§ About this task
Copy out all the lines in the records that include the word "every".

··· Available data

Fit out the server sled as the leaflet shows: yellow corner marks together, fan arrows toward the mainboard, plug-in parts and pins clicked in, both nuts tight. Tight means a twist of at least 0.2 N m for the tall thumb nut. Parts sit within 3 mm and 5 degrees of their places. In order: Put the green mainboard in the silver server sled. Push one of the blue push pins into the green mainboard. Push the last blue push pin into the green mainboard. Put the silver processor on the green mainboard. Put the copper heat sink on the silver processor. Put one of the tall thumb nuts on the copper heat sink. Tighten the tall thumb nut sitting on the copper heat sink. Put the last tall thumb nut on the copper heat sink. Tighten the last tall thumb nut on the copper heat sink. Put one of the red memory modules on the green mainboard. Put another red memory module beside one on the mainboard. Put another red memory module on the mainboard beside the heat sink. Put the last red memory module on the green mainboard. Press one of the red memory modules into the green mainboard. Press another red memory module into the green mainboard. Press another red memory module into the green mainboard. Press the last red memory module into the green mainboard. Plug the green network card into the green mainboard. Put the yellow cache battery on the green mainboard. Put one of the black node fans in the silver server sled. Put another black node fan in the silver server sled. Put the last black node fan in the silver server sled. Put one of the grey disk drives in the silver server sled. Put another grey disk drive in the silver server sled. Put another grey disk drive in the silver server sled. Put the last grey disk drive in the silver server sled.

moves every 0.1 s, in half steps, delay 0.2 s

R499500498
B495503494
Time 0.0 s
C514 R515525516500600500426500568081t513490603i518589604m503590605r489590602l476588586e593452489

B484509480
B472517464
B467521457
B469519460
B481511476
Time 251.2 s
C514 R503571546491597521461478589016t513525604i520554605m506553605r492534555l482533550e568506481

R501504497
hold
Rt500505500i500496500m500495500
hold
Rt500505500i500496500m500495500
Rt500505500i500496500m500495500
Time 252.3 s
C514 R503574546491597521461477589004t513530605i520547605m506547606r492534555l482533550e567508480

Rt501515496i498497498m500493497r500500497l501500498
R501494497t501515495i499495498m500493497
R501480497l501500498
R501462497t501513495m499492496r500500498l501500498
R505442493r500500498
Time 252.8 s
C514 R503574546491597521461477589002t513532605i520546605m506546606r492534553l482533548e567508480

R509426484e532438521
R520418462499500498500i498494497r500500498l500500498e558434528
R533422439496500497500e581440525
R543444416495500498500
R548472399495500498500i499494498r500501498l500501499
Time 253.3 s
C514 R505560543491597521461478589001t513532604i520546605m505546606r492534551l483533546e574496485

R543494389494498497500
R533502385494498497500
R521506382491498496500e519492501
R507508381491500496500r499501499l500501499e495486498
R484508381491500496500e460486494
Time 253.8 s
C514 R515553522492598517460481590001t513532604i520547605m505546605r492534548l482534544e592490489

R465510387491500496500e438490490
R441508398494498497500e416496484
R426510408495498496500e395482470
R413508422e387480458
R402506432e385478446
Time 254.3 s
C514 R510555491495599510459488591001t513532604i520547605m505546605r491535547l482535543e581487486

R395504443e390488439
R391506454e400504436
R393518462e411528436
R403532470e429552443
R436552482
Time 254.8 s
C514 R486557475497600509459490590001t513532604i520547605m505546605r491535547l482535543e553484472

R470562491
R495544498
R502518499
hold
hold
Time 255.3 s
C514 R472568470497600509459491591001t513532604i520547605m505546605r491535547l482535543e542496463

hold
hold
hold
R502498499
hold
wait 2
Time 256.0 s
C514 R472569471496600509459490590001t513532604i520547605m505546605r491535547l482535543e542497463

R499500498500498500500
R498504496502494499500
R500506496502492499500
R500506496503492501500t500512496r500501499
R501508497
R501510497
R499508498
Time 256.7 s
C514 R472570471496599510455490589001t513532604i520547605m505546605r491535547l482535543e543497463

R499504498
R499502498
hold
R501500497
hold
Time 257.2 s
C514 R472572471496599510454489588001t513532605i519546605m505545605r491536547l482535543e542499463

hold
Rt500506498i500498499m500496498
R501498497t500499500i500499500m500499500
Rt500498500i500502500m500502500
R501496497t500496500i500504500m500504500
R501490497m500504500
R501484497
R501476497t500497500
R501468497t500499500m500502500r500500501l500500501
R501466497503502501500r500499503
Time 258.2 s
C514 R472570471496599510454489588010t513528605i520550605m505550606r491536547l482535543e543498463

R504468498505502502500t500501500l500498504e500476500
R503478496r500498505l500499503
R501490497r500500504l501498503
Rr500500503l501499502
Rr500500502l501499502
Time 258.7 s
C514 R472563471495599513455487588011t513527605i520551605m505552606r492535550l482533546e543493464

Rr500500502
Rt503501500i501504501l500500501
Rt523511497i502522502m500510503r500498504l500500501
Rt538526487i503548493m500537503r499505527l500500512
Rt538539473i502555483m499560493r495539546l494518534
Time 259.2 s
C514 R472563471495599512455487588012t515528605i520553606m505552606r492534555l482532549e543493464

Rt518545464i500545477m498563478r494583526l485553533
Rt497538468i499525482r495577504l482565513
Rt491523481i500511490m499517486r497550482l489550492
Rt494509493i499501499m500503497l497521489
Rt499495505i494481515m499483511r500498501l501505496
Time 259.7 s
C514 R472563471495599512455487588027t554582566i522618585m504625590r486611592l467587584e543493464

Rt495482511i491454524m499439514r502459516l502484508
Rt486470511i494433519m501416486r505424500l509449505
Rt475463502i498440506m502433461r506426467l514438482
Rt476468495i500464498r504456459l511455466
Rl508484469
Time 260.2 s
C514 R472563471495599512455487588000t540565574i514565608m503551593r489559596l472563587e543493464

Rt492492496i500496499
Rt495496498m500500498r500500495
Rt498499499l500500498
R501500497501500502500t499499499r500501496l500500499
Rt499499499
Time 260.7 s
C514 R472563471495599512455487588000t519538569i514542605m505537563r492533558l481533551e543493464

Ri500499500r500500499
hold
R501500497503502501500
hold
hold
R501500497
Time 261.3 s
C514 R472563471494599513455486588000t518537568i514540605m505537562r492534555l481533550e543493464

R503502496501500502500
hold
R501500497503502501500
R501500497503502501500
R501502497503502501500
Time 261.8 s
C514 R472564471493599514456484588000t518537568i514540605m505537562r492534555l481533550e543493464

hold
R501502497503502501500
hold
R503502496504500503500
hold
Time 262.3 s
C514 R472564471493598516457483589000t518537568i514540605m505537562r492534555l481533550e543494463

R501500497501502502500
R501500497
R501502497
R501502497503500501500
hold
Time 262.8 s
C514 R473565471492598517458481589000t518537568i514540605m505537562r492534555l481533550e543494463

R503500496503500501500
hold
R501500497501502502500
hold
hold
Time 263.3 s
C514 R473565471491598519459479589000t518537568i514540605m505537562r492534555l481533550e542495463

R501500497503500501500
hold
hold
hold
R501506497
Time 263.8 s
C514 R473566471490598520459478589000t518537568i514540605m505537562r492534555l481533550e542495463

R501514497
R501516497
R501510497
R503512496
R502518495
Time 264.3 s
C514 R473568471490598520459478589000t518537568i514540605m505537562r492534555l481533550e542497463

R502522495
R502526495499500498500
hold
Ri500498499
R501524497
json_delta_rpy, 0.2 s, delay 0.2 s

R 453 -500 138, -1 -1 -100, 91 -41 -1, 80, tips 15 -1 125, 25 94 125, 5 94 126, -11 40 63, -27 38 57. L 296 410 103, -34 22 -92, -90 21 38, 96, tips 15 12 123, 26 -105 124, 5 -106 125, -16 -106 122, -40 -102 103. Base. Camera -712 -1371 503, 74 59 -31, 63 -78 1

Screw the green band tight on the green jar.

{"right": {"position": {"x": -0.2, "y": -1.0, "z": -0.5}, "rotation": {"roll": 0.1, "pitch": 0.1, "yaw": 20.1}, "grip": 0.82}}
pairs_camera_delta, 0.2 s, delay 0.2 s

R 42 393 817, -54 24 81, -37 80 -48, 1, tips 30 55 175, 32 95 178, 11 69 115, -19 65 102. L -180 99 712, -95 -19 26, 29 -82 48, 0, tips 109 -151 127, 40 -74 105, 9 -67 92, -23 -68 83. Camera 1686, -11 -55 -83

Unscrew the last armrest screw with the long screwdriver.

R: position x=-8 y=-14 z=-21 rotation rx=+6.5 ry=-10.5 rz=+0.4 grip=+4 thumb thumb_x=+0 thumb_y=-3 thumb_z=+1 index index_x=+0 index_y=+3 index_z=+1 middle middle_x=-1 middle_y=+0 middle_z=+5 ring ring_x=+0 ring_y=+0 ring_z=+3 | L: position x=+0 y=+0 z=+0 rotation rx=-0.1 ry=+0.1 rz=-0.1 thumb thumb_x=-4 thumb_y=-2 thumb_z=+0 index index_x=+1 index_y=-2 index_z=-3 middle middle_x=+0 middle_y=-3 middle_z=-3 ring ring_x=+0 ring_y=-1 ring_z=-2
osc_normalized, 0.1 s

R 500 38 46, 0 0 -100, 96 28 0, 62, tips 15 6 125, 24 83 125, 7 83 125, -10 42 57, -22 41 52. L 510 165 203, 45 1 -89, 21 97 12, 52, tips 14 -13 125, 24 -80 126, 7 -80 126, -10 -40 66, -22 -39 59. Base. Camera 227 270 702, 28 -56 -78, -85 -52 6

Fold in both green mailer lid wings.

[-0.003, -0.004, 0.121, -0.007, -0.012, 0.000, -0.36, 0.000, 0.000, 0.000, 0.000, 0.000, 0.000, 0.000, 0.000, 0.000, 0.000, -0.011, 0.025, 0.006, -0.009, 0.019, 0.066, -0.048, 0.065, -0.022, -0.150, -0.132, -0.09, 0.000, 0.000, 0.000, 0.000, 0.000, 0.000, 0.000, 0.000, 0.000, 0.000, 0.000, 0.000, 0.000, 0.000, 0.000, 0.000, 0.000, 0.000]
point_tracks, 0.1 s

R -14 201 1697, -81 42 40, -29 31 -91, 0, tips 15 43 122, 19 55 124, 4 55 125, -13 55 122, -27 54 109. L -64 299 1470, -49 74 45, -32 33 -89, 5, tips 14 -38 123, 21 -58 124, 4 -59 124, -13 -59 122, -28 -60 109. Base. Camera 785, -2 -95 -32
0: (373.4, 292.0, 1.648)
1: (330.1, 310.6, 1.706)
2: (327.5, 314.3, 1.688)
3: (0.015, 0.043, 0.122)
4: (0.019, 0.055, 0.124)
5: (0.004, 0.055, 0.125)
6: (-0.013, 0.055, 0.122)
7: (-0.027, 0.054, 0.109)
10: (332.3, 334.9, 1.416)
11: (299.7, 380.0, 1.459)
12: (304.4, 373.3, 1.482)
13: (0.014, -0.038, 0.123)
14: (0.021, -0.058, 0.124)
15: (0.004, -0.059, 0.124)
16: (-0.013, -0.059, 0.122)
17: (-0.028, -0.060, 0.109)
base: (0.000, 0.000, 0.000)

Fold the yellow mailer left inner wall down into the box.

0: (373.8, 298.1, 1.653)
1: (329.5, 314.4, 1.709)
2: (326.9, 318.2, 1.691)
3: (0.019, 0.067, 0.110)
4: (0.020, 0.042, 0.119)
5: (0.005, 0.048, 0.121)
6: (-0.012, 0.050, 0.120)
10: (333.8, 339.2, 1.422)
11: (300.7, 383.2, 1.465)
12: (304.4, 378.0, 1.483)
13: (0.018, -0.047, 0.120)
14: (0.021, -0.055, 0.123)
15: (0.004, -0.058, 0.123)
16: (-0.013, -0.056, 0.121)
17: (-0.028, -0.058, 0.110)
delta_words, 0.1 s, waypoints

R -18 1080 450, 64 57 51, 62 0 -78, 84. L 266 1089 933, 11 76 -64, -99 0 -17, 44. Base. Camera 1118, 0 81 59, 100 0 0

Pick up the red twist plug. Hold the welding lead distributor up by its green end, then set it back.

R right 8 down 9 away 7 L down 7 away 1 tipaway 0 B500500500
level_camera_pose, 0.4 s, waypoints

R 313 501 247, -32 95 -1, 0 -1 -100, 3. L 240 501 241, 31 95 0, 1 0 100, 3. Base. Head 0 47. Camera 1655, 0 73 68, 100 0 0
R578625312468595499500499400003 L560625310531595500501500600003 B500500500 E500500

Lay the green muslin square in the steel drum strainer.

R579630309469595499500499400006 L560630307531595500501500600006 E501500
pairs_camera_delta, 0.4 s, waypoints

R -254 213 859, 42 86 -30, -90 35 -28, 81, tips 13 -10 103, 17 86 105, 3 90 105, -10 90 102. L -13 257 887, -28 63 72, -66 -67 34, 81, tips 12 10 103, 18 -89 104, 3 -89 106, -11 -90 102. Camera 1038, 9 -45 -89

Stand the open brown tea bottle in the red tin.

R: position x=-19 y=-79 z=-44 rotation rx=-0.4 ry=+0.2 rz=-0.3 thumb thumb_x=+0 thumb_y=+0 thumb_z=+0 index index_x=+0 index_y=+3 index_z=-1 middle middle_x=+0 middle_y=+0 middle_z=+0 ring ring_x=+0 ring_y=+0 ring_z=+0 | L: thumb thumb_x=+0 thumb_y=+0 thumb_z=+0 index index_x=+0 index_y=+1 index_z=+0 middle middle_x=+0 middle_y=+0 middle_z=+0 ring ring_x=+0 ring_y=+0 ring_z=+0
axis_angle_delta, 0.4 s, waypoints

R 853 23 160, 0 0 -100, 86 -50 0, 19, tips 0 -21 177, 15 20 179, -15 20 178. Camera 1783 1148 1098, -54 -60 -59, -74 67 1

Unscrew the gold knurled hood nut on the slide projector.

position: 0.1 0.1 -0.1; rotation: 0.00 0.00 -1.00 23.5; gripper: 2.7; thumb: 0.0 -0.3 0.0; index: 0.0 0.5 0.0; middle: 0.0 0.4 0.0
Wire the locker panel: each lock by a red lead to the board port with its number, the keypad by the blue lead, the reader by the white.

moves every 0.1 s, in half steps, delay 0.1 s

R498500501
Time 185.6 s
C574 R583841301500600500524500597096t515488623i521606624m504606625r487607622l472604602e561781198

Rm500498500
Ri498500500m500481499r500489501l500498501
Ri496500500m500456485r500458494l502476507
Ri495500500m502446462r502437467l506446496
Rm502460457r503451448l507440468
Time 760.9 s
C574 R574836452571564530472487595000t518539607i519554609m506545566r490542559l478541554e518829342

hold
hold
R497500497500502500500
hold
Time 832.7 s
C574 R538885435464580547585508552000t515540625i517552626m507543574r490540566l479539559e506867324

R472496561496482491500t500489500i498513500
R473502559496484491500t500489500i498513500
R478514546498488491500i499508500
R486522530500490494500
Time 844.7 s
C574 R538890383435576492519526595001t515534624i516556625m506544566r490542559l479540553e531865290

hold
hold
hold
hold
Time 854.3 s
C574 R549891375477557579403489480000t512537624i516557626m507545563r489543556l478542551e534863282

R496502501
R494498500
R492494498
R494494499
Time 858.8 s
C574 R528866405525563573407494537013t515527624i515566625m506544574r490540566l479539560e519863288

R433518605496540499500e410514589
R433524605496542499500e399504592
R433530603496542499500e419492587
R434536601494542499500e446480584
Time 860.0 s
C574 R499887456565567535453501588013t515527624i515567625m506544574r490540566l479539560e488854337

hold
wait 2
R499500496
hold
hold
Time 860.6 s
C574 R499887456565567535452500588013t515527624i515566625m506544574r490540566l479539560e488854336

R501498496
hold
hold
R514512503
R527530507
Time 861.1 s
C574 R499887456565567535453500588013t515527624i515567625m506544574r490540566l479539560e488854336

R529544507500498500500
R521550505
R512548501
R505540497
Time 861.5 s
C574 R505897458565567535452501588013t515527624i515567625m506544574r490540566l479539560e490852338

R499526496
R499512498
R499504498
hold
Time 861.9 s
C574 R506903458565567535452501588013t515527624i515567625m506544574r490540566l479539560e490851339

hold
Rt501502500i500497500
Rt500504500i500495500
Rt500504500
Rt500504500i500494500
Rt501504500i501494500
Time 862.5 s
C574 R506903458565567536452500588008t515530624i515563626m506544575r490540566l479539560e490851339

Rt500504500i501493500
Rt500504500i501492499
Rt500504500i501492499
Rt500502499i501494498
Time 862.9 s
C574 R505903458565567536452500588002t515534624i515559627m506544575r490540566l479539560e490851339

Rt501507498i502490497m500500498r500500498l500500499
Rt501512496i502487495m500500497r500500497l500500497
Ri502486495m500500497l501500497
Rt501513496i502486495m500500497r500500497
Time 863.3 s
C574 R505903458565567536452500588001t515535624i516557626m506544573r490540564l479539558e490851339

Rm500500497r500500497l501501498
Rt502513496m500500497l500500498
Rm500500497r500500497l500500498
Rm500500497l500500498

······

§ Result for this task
moves every 0.1 s, in half steps, delay 0.2 s
moves every 0.1 s, in half steps, delay 0.1 s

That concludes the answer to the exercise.